The Cochrane review of this intervention doesn’t include any long term follow-up, but there are now some data available from comparative trials, or at least from the RAINBOW trial. (Marlow N, et al. 2-year outcomes of ranibizumab versus laser therapy for the treatment of very low birthweight infants with retinopathy of prematurity (RAINBOW extension study): prospective follow-up of an open label, randomised controlled trial. The Lancet Child & Adolescent Health. 2021;5(10):698-707)
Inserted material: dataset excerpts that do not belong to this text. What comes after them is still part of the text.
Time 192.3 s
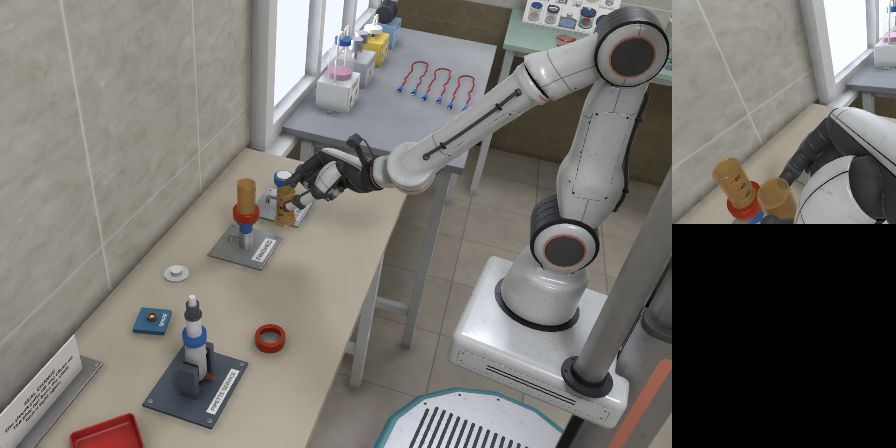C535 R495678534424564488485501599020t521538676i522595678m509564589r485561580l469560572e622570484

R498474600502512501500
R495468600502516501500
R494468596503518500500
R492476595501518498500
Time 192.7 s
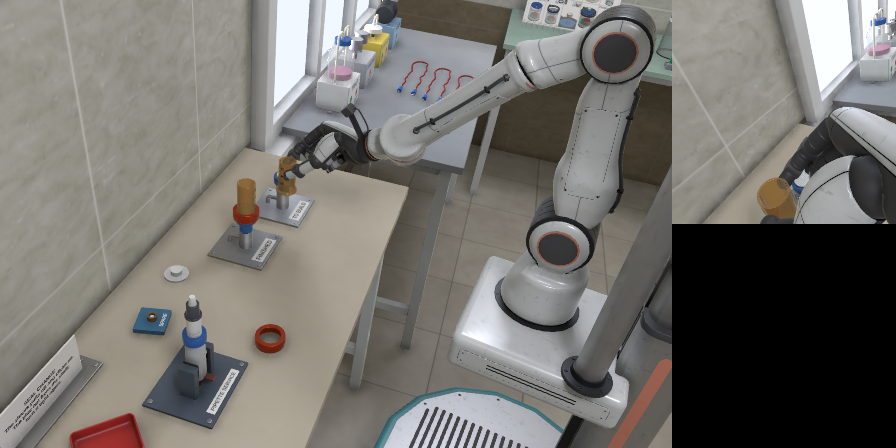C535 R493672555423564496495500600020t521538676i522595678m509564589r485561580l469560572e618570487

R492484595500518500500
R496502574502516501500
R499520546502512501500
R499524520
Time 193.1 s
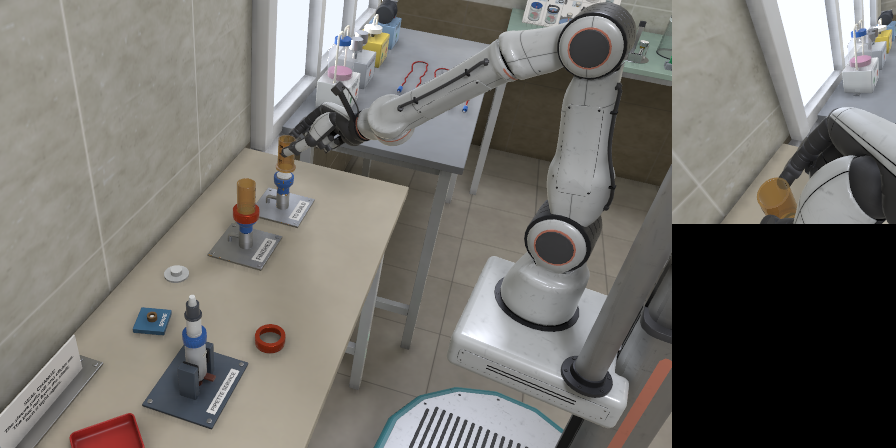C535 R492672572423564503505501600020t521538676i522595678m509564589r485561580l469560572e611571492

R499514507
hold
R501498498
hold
A caution about the introduction to the trial, as you can see from the conflicts of interest statement, there was heavy involvement of Novartis in the trial. Novartis markets both bevacizumab (Avastin) and ranibizumab (Lucentis), which are derived from the same antibody. Novartis, however, want everyone to use ranibizumab for eye injection because they charge many times as much for it, they prepare it in the small doses needed for eye injections, and, according to them, it is less likely to cause systemic effects. The molecules are very different in size, with ranibizumab being a much smaller molecule which is probably cleared from the circulation much faster, which might possibly make it safer. Comparative trials in adults, however, haven’t shown much difference in either efficacy or complications. Bevacizumab is in fact “non-inferior” to ranibizumab in adult wet macular degeneration efficacy. (Moreno TA, Kim SJ. Ranibizumab (Lucentis) versus Bevacizumab (Avastin) for the Treatment of Age-Related Macular Degeneration: An Economic Disparity of Eye Health. Semin Ophthalmol. 2016;31(4):378-84).
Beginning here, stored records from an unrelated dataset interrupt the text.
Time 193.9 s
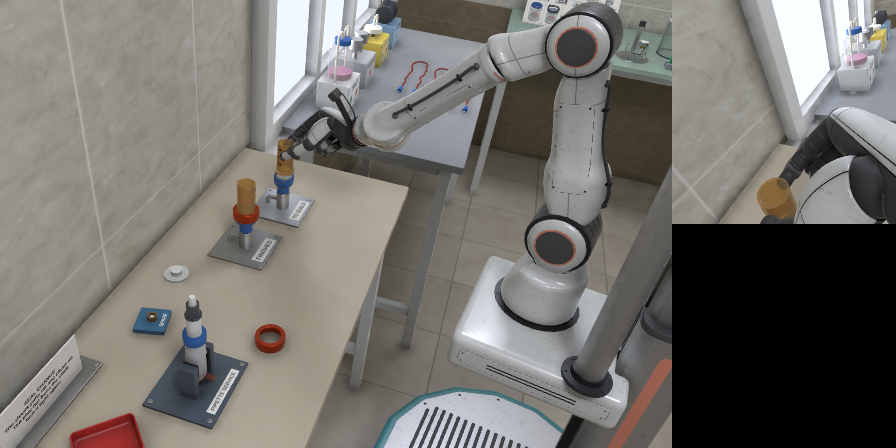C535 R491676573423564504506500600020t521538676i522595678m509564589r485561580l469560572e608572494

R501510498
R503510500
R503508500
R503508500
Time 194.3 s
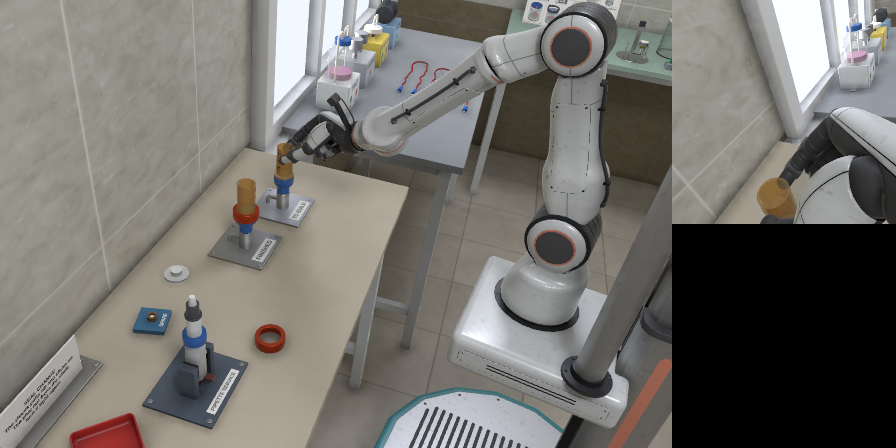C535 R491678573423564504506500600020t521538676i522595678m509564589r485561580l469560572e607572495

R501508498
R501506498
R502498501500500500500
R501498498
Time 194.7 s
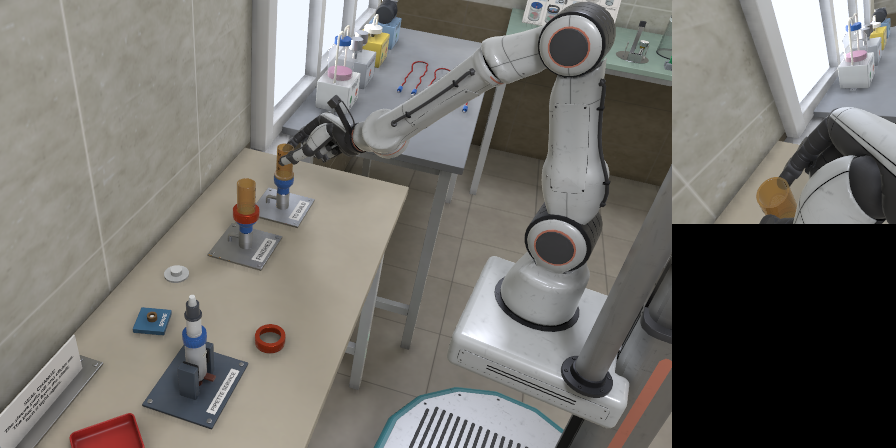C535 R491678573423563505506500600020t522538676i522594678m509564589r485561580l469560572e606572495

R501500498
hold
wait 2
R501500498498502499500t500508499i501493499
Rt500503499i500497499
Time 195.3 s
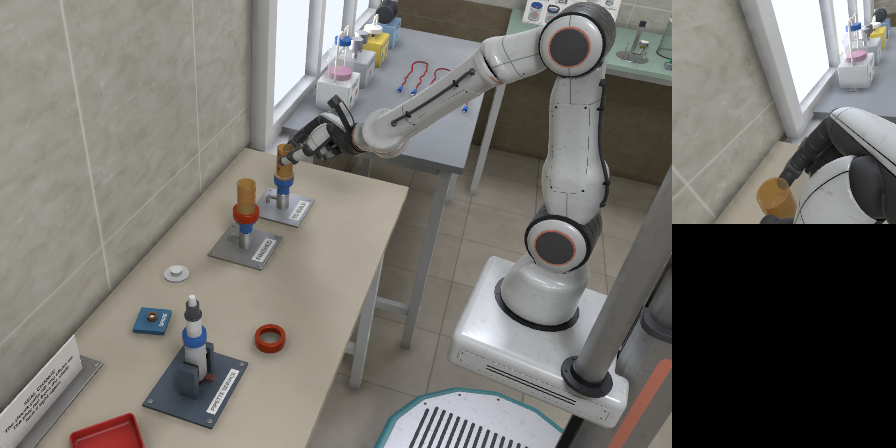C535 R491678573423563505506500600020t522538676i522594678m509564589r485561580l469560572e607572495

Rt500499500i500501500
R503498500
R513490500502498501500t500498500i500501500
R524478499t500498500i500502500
All that being said, the first author is Neil Marlow, and I am sure he wouldn’t have written this unless he was sure about the data. These long term outcomes show equivalent development in almost all domains, but ranibizumab led to much less high myopia, and less ocular structural abnormalities than laser. There is very little follow up of the bevacizumab, trials, the BEAT-ROP trial only reported follow up from 16 infants from one centre, and therefore no power to show anything. Kennedy KA, et al. Medical and developmental outcomes of bevacizumab versus laser for retinopathy of prematurity. J AAPOS. 2018;22(1):61-5 e1. Even though cognitive scores were 20 points higher among those who received bevacizumab rather than laser there was such a wide range, and small numbers, that this might well have been a chance difference.

The long term, therefore, must be classified as uncertain, with some concerns from observational studies, and some reassurance from the little data available from RCTs. Which is a very unsatisfactory state of affairs when trying to counsel parents.